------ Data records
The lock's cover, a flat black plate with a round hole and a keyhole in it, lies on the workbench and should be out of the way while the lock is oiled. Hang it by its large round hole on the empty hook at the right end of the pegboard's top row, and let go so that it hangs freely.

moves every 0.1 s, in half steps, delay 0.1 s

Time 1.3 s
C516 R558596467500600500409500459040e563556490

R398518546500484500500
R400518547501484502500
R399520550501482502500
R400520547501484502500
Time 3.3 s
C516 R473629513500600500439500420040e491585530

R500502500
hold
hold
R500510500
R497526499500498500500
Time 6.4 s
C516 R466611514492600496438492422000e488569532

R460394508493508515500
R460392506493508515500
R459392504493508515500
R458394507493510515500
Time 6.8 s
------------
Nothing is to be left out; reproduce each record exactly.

The lock's cover, a flat black plate with a round hole and a keyhole in it, lies on the workbench and should be out of the way while the lock is oiled. Hang it by its large round hole on the empty hook at the right end of the pegboard's top row, and let go so that it hangs freely.

moves every 0.1 s, in half steps, delay 0.1 s

Time 1.3 s
C516 R558596467500600500409500459040e563556490

R398518546500484500500
R400518547501484502500
R399520550501482502500
R400520547501484502500
Time 3.3 s
C516 R473629513500600500439500420040e491585530

R500502500
hold
hold
R500510500
R497526499500498500500
Time 6.4 s
C516 R466611514492600496438492422000e488569532

R460394508493508515500
R460392506493508515500
R459392504493508515500
R458394507493510515500
Time 6.8 s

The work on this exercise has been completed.